I’m at the steeks now, which is exciting. There are three. One at the beginning of the round for the left arm, one at the front for the v-neck opening, and one for the right arm. The latter two are the ones that are well done. It’s the steek that occurs at the beginning and end of the round that’s giving me fits. Because it’s at the beginning of the round, it’s where the colors change – right in the middle of the 12-stitch steek. So things are a bit loosey-goosey. It doesn’t make sense to weave the colors in as I was doing earlier with the color changes, since this section will be cut. I’ve tried tying the new color to the old with a square knot, but more often than (k)not, the knot is pulling through the first stitch of the round. It started out okay, but it’s getting rapidly uglier. I, uh, didn’t take a picture of that steek.
The next round I’m going to try just adding the new color, doing a bit of knitting, and then coming back to knot later. That way I can get the tension right before knotting.

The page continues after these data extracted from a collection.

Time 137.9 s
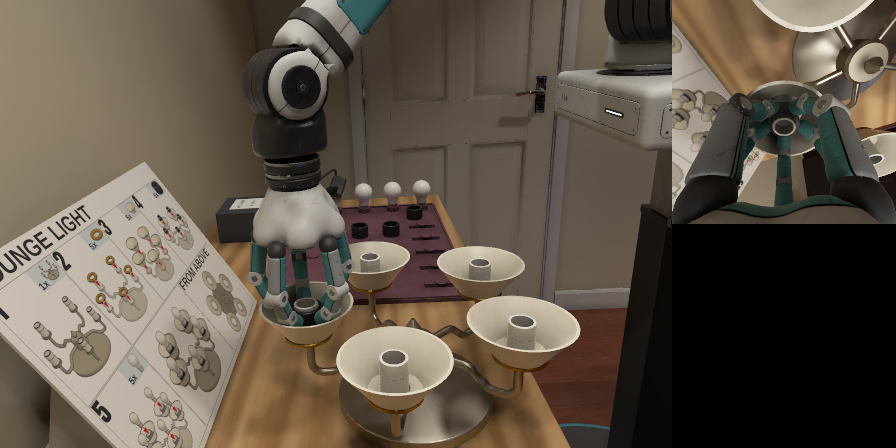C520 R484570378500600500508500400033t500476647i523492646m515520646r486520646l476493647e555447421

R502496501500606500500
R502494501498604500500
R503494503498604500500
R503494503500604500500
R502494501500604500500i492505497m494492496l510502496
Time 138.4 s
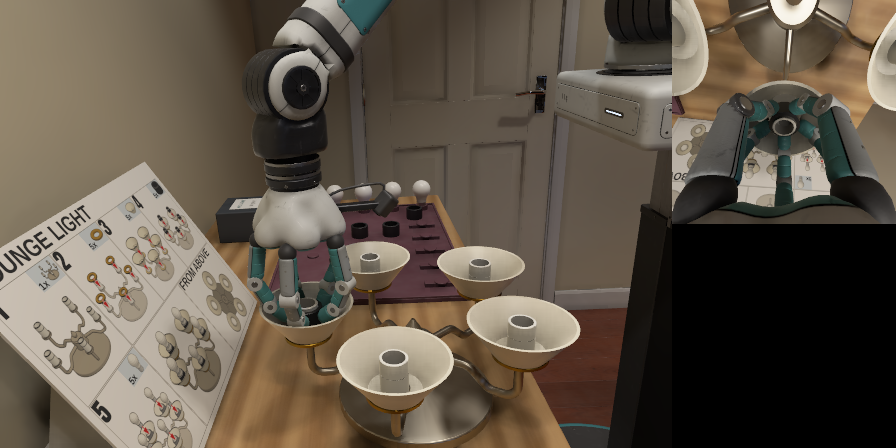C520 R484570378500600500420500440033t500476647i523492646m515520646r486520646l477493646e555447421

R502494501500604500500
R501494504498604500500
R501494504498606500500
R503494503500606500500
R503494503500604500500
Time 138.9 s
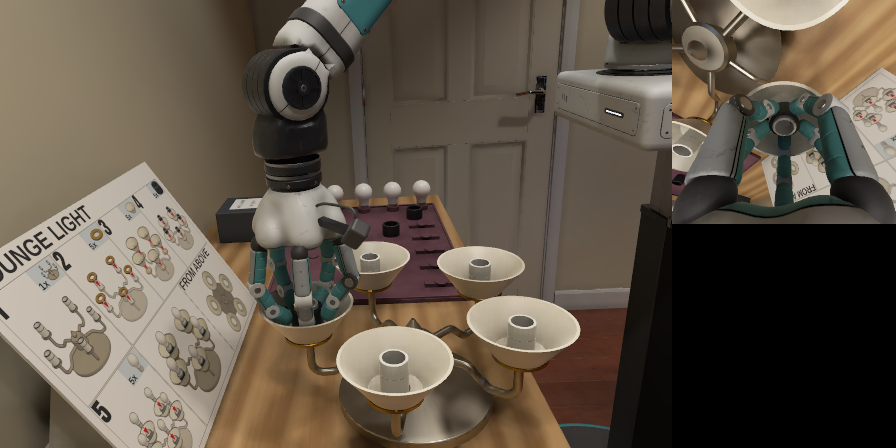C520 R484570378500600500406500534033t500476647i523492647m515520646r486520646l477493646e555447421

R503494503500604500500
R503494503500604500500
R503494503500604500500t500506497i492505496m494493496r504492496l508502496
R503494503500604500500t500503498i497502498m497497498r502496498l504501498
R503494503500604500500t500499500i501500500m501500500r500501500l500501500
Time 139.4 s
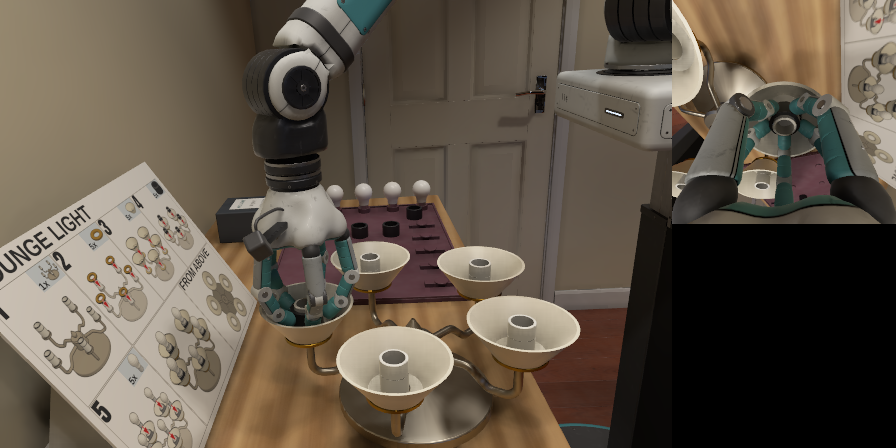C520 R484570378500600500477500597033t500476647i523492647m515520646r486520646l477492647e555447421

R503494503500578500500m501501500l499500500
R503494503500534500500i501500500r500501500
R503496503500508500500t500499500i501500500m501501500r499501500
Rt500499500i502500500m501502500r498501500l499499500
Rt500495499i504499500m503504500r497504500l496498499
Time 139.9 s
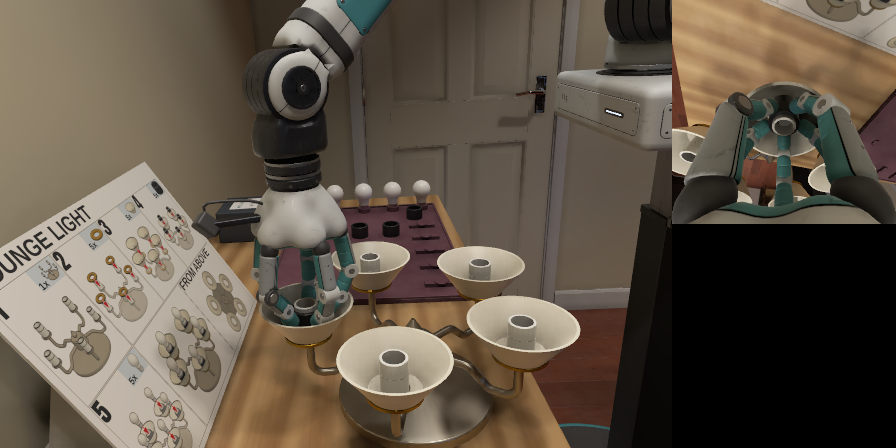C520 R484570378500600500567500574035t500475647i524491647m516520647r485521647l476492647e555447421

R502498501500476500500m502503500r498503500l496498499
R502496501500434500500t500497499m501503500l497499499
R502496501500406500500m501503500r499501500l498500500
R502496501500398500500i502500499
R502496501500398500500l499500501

I probably shouldn’t be fretting about a section that’s going to be cut anyway, but since I plan to trust the physics of wool fiber rather than crocheting or sewing to reinforce the steek before cutting, I want things as neat and tidy as possible.
An interesting note that Ann Feitelson makes about the decreases: she instructs the knitter to always slant them toward the steek (or “extra stitches” as she calls them) rather than toward the knitted fabric. I’ve always done the opposite with decreases around neck and armholes in sweaters, and she notes that most American knitters do this. Feitelson points out that slanting toward the fabric actually exaggerates the edge of the fabric. Having followed her instructions, I can see her point. Clicking on the picture above will take you to the Flickr photo with notes showing which kinds of decreases I’m doing on each side of the steek.
I’m somewhere near row 100 of the 160 rounds I get to knit before shaping the neck. Over halfway there! The decreases are getting a bit strange and hard to track (at 4 places every 2 rounds 13 times and at 2 places every 3 rounds 21 times), but so far I’m keeping up.
Saturday, July 17, 2010
Every once in a while, Kate can’t resist plucking a ball of yarn from out of my knitting bag. She doesn’t dig in there, or anything – she just waits for me to leave it open. And then she carefully plucks it out and wreaks her havoc. I’ve caught her in the act a few times. But this is the most damage she’s done. Luckily, I overbought in the main accent color for the Vaila Slipover (Oyster Heather), so I don’t think we’re going to have much of a problem. There wasn’t much left in the ball. I have four balls left and I’m a third of the way through the project. So I think I’m good! Still, I hope I’ve learned a lesson about keeping the bag closed and putting my projects away after working on them.
Progress on this project continues – not rapidly, but steadily. I’m 3/4 of the way through the third of four pattern repeats. Then it's ten more rows before starting the armhole decreases and the arm and neck steeks. When that happens, I’ll really feel like I’m getting someplace. I’m quite comfortable with the pattern at this point – it’s just finding the time to work on it. That, and having to take frequent breaks from having a wad of wool on my lap in 95-degree weather. Ugh. It’s definitely July in Texas.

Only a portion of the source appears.